- Born: 11 February 1901 Lexington, Virginia, US
- Died: 8 January 1955 (aged 53) Paris
- Occupations: journalist and writer
- Years active: 1931–1954
- Employer: Time
- Spouse: Nancy Hale 1935-1941, Lael Tucker Wertenbaker
- Children: William b.1938, Christian Wertenbaker, Timberlake Wertenbaker
- Parent: William C. "Bill" Wertenbaker

= Charles Wertenbaker =

American journalist

Charles Christian Wertenbaker. (11 February 1901 – 8 January 1955) was an American journalist for Time, and author.

==Career==
Wertenbaker was born in 1901, the son of American football coach Bill Wertenbaker. He studied at the Episcopal High School in Alexandria, Virginia.

Wertenbaker worked for Time publications (Fortune, Life, and Time) from 1931 to 1948. In 1940, William Saroyan lists him among "associate editors" at Time in the play, Love's Old Sweet Song.

By 1942, Wertenbaker was the magazine's foreign editor. Whittaker Chambers, who served as foreign editor later in World War II, described him and other colleagues in his 1952 memoir: I had scarcely edited it so long when most of Time's European correspondents joined in a round-robin protesting my editorial views and demanding my removal . They were seconded by a clap of thunder out of Asia, from the Time bureau in Chungking. Let me list the signers of the round-robin, or those among Time's foreign correspondents who supported it, and continued to feed out news written from the viewpoint that the Soviet Union is a benevolent democracy of unaggressive intent, or that the Chinese Communists are "agrarian liberals," for I think that they are enlightening.

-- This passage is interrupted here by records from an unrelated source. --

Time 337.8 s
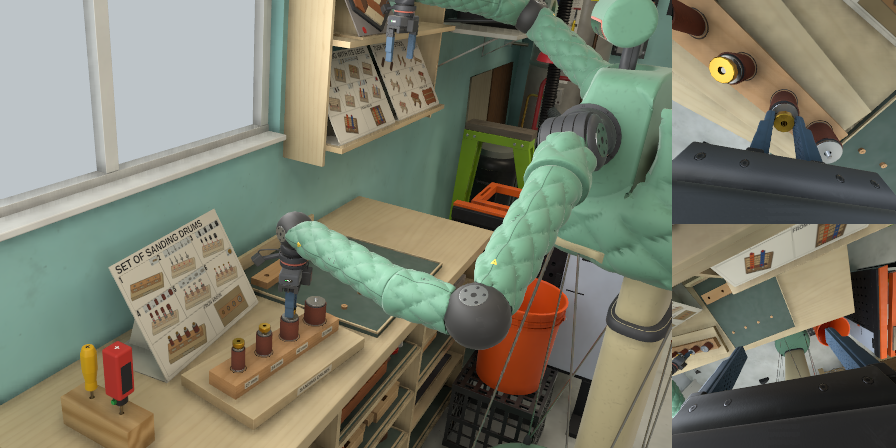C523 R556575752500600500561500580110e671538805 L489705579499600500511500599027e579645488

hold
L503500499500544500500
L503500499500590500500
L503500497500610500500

Foremost among them were: John Hersey, John Scott (son of my old teacher of the law of social revolution, Scott Nearing), Charles C . Wertenbaker, the late Richard Lauterbach, Theodore White.

Towards the end of the war, Wertenbaker reported from Paris, where he knew people like Ernest Hemingway and Irwin Shaw. He was one of many journalist who hung out at the Bar in the Hotel Scribe, as painted by colleague Floyd MacMillan Davis in Paris in 1945. Wertenbaker described the scene in an article for Life (magazine).

After the war, he remained in France, where he continued as both journalist and author.

==Personal life==
In 1942, Wertenbaker married Lael Tucker Wertenbaker, also a Time journalist, whom an official of the German Nazi propaganda ministry called a dangerous woman.

Later, she became an author. Her best known book is Death of a Man, an account of her husband's illness and death by euthanasia. In 1962, Garson Kanin adapted the book for a Broadway play called A Gift of Time.

They had a son, Dr. Christian Wertenbaker, and a daughter, Timberlake Wertenbaker, a playwright.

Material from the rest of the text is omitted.